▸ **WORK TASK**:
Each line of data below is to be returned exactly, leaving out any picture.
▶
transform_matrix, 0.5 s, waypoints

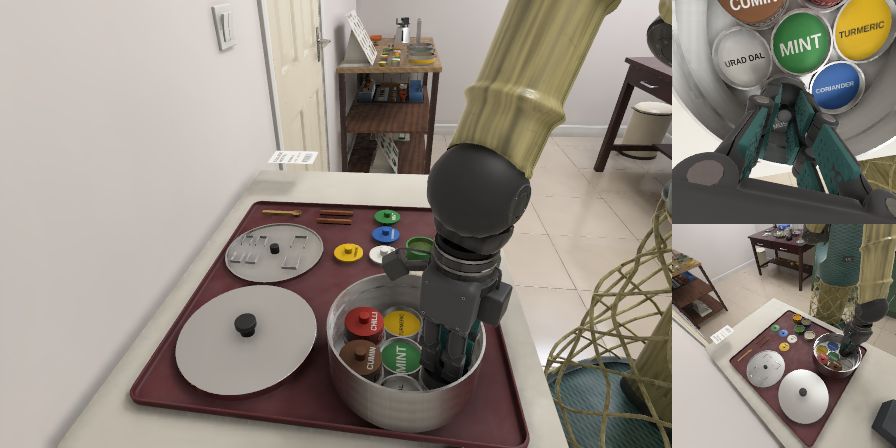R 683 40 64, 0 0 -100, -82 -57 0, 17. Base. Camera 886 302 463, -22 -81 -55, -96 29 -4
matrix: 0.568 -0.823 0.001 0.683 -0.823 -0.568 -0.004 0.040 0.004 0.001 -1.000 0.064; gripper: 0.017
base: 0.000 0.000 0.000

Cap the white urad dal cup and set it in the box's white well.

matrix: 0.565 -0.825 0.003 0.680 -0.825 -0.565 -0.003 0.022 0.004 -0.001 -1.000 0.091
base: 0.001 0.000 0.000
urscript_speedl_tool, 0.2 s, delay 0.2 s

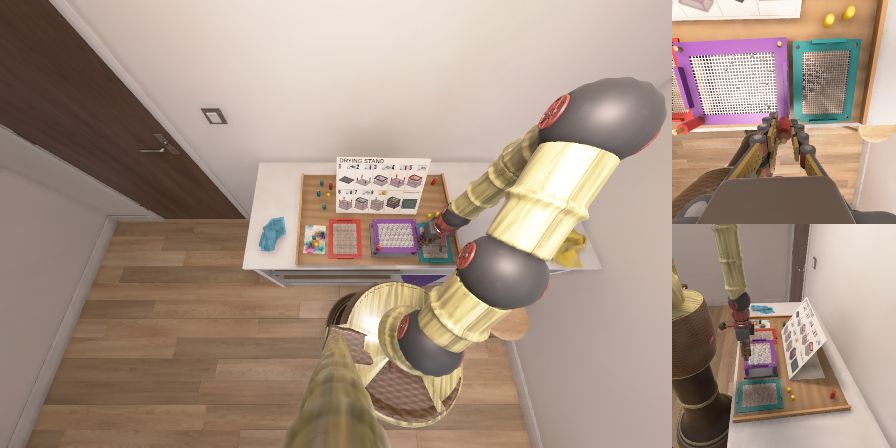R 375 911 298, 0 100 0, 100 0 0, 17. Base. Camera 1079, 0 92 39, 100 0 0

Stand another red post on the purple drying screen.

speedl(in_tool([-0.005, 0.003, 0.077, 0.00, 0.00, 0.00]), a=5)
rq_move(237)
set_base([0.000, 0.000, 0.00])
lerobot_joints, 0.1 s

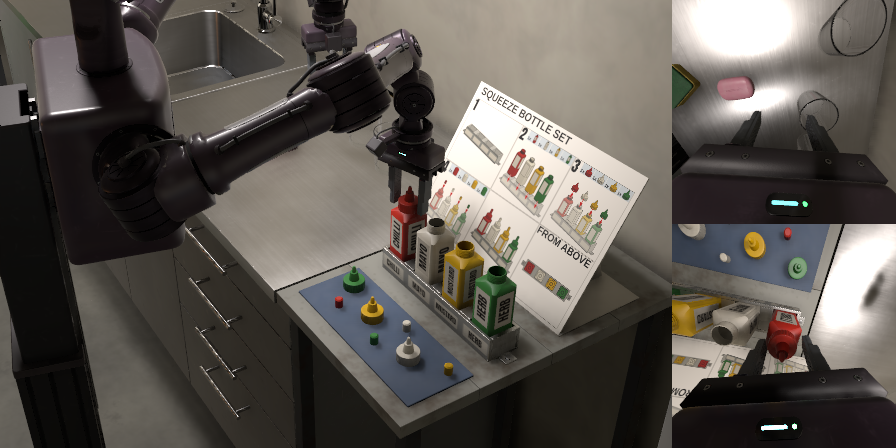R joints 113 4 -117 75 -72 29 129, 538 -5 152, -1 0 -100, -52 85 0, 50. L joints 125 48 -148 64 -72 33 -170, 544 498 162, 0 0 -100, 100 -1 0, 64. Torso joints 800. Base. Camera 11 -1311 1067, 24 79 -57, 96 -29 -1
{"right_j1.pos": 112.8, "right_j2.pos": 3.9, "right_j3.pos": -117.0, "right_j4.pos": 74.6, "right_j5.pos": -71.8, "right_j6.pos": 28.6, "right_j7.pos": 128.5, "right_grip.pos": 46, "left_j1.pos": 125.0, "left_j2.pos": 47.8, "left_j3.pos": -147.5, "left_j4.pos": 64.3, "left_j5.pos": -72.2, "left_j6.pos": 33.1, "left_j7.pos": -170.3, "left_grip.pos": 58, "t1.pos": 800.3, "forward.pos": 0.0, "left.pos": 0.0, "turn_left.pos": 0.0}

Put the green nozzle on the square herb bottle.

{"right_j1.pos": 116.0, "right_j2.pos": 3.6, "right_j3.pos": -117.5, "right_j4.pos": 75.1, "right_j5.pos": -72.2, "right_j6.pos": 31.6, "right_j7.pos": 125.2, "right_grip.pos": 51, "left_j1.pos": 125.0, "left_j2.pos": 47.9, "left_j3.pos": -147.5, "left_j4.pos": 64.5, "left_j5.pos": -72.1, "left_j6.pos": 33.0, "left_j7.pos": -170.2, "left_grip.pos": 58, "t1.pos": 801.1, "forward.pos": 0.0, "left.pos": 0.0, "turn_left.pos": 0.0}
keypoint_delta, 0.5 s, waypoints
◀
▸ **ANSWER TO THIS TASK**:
transform_matrix, 0.5 s, waypoints

R 683 40 64, 0 0 -100, -82 -57 0, 17. Base. Camera 886 302 463, -22 -81 -55, -96 29 -4
matrix: 0.568 -0.823 0.001 0.683 -0.823 -0.568 -0.004 0.040 0.004 0.001 -1.000 0.064; gripper: 0.017
base: 0.000 0.000 0.000

Cap the white urad dal cup and set it in the box's white well.

matrix: 0.565 -0.825 0.003 0.680 -0.825 -0.565 -0.003 0.022 0.004 -0.001 -1.000 0.091
base: 0.001 0.000 0.000
urscript_speedl_tool, 0.2 s, delay 0.2 s

R 375 911 298, 0 100 0, 100 0 0, 17. Base. Camera 1079, 0 92 39, 100 0 0

Stand another red post on the purple drying screen.

speedl(in_tool([-0.005, 0.003, 0.077, 0.00, 0.00, 0.00]), a=5)
rq_move(237)
set_base([0.000, 0.000, 0.00])
lerobot_joints, 0.1 s

R joints 113 4 -117 75 -72 29 129, 538 -5 152, -1 0 -100, -52 85 0, 50. L joints 125 48 -148 64 -72 33 -170, 544 498 162, 0 0 -100, 100 -1 0, 64. Torso joints 800. Base. Camera 11 -1311 1067, 24 79 -57, 96 -29 -1
{"right_j1.pos": 112.8, "right_j2.pos": 3.9, "right_j3.pos": -117.0, "right_j4.pos": 74.6, "right_j5.pos": -71.8, "right_j6.pos": 28.6, "right_j7.pos": 128.5, "right_grip.pos": 46, "left_j1.pos": 125.0, "left_j2.pos": 47.8, "left_j3.pos": -147.5, "left_j4.pos": 64.3, "left_j5.pos": -72.2, "left_j6.pos": 33.1, "left_j7.pos": -170.3, "left_grip.pos": 58, "t1.pos": 800.3, "forward.pos": 0.0, "left.pos": 0.0, "turn_left.pos": 0.0}

Put the green nozzle on the square herb bottle.

{"right_j1.pos": 116.0, "right_j2.pos": 3.6, "right_j3.pos": -117.5, "right_j4.pos": 75.1, "right_j5.pos": -72.2, "right_j6.pos": 31.6, "right_j7.pos": 125.2, "right_grip.pos": 51, "left_j1.pos": 125.0, "left_j2.pos": 47.9, "left_j3.pos": -147.5, "left_j4.pos": 64.5, "left_j5.pos": -72.1, "left_j6.pos": 33.0, "left_j7.pos": -170.2, "left_grip.pos": 58, "t1.pos": 801.1, "forward.pos": 0.0, "left.pos": 0.0, "turn_left.pos": 0.0}
keypoint_delta, 0.5 s, waypoints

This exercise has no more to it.